Two weeks and several doctor appointments later, I went in to get my test results. I had a golf-ball-sized tumor in my throat and another one in my chest that was pushing against my lungs. It was Hodgkin’s Lymphoma. If I didn’t get treatment soon, the doctor said, I wouldn’t make it to my next birthday.

Bottom line: If I was to have any chance of living, I needed to get chemotherapy and radiation. Fortunately, I came across Cancer Treatment Centers of America, a talented organization that specializes in cancer. So that’s where I decided to go.

I took time off from my job working as a factory test driver for Toyota and Lexus and started treatment on New Year’s Day. For the next four months I had chemotherapy every other week, and then a whole month of radiation.

I wasn’t doing so hot. Crazy things go through your mind. I’d wake up in the middle of the night and say to myself, Am I really going to make it to see next year?

But I’m very driven and focused. As a professional driver, you obviously have to be that way. You’ve got to get to the finish. You have no choice. My wife was a fantastic caregiver, and my son too. You really can’t do it alone. Eventually I started to have about three good days every two weeks.

By November, the doctors cleared me. They did all the scans. All the tests. But it didn’t really hit me until later that month when I was driving 70 mph through the desert in the middle of the night, racing on a team in Mexico’s Baja 1000. I thought, if I’m racing in one of the toughest off-road races in the world, I must be okay. It was like a slap in the face. I really did it. I beat cancer.

I loved my job, but life is short and I decided it was time to do my own thing. So I opened a consulting company, JT Grey Performance Driving, and I started building my own racing team.

I talked with Cancer Treatment Centers of America and Lexus, and they both jumped on board as team sponsors. We set out to build a phenomenal, race-ready Lexus LX 570, and in June 2009 we raced in the Baja 500, also one of the most dangerous off-road races in the world. It was the first time Lexus had ever been involved in off-road racing. And we won!
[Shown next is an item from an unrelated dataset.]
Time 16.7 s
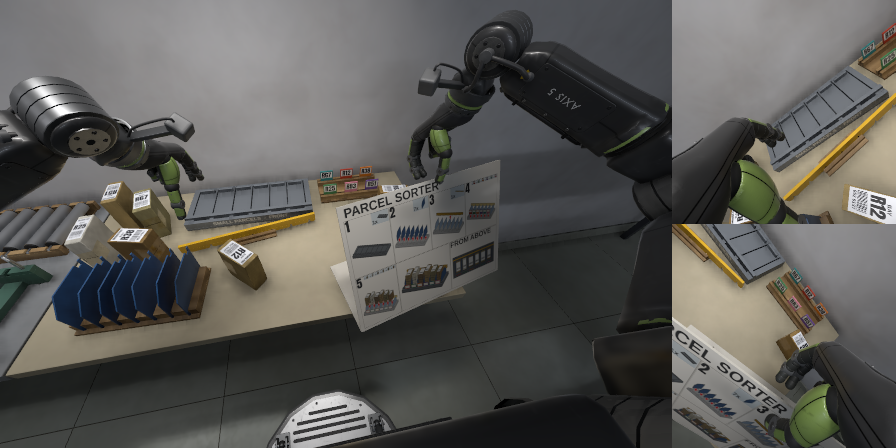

At first, some people thought a luxury SUV doesn’t belong in off-road racing. But we’ve changed their minds. We’re still winning races and have a good shot at the off-road championship.

Along the way, I’ve realized there are so many similarities between off-road racing and beating cancer. Off-road racing is extreme. There’s stuff being thrown at you constantly. You can’t make it without the help of your pit crew, and you’ve got to take the wheel and take control even while everything around you is falling apart.

Beating cancer actually made me a better driver. I’m more driven and focused now than ever before. And I’m out to prove that I have the endurance to win.